ALLOCHTONE MOEDERS BLIJVEN ONDERVERTEGENWOORDIGD OP DE ARBEIDSMARKT
In vijftien jaar tijd is het percentage vrouwen buiten de beroepsbevolking gehalveerd naar 37 procent in 2009. Deze trend is ook te zien voor moeders met jonge kinderen. Anno 2009 had 29 procent van de moeders met jonge kinderen geen betaalde baan van ten minste 12 uur per week. In 1996 was dat nog 60 procent. Allochtone moeders, vooral van Turkse of Marokkaanse herkomst, blijven ondervertegenwoordigd op de arbeidsmarkt.
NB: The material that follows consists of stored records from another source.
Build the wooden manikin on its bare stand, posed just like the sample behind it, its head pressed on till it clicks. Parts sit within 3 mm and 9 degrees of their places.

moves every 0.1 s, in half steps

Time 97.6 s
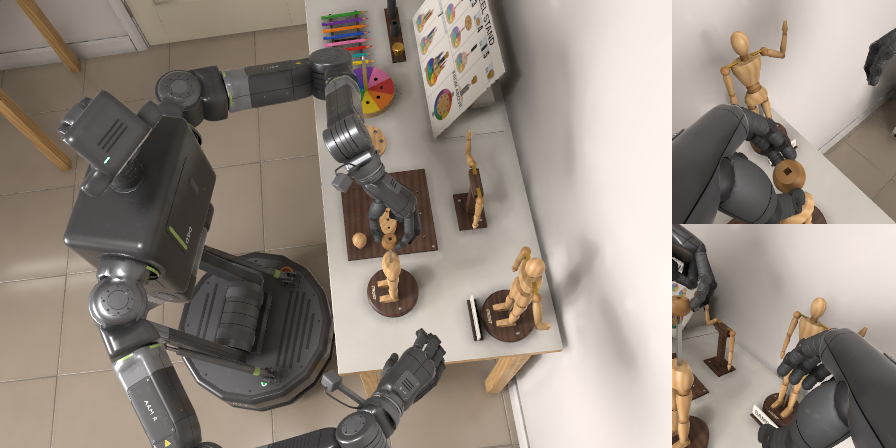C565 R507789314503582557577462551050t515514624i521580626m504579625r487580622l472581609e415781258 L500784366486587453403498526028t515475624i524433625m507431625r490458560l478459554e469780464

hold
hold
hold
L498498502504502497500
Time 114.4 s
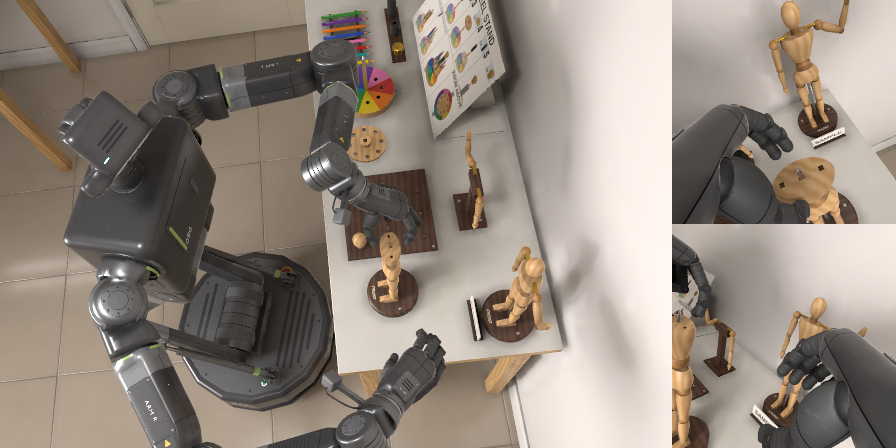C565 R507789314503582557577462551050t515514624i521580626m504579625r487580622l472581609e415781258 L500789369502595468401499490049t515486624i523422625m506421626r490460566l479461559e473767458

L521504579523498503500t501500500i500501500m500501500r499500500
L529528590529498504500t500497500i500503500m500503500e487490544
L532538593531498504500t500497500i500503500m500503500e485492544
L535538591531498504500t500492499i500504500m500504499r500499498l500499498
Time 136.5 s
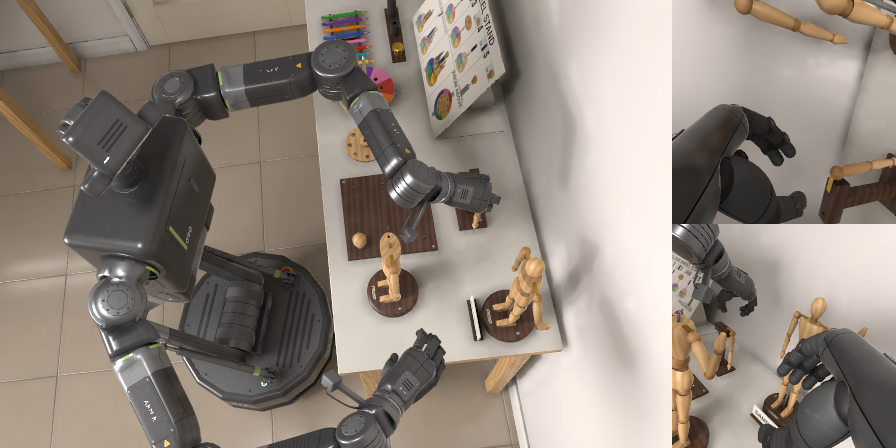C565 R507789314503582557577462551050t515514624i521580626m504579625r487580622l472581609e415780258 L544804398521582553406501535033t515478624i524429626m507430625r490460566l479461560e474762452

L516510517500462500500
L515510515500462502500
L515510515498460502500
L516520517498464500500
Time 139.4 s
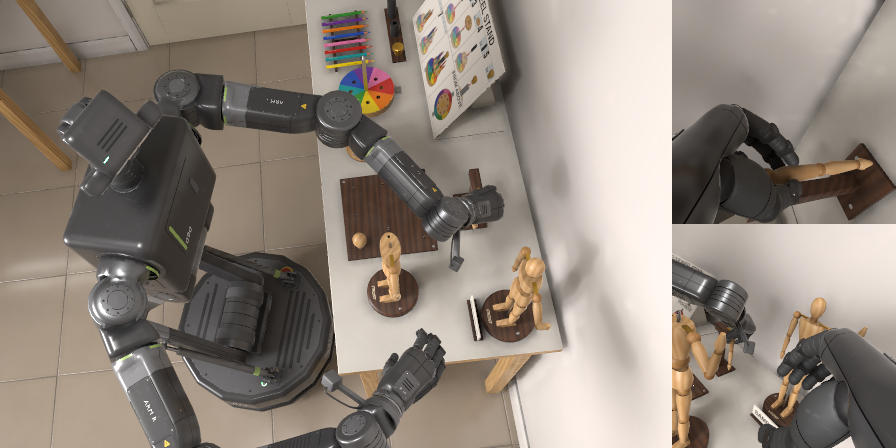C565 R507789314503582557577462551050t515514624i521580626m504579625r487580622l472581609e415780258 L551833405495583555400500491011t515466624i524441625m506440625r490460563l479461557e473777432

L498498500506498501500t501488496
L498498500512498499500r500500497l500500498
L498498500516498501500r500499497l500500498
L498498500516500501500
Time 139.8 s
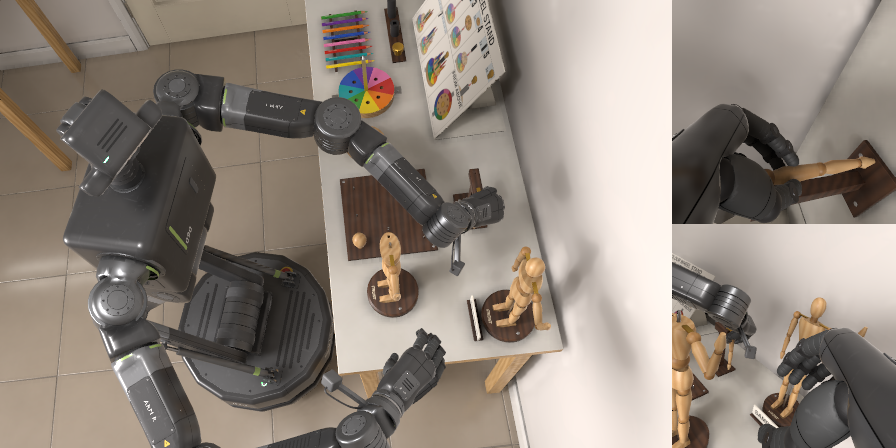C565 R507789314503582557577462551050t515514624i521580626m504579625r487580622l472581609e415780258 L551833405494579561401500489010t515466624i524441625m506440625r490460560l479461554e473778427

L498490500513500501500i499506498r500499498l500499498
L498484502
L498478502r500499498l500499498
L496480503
In de periode 2006-2008 participeerde ruim de helft van de Turkse en Marokkaanse moeders niet; bij autochtone moeders was dit 25 procent. Dat heeft niet alleen te maken met de zorg voor kinderen, maar ook komt het door het lagere opleidingsniveau. Daarnaast spelen cultuurverschillen een rol.

ALLE HENS AAN DEK

De publicatie Alle Hens aan Dek: Niet-werkenden in beeld gebracht is het product van een samenwerking tussen TNO en CBS. Deze publicatie bevat actuele gegevens over de niet-beroepsbevolking. CBS- en TNO-auteurs beschrijven aan de hand van cijfermateriaal van zowel het CBS als TNO uiteenlopende aspecten van niet werken in Nederland. In Alle Hens aan Dek is de niet-beroepsbevolking van 15 tot 65 jaar onderverdeeld naar onderwijsvolgenden, personen met VUT/pensioen, personen met een langdurige aandoening, moeders met minderjarige kinderen en personen zonder of met verouderde werkervaring.

Aan de hand van databronnen, zoals de Enquête Beroepsbevolking (EBB) en het Sociaal Statistisch Bestand (SSB) van het CBS, de Nationale Enquête Arbeidsomstandigheden (NEA) van het CBS en TNO en de Werkgeversenquête Arbeid (WEA) van TNO, beschrijven de auteurs onder andere de belangrijkste doelgroepen voor het participatiebeleid. De publicatie is als pdf beschikbaar op www.tno.nl/allehensaandek.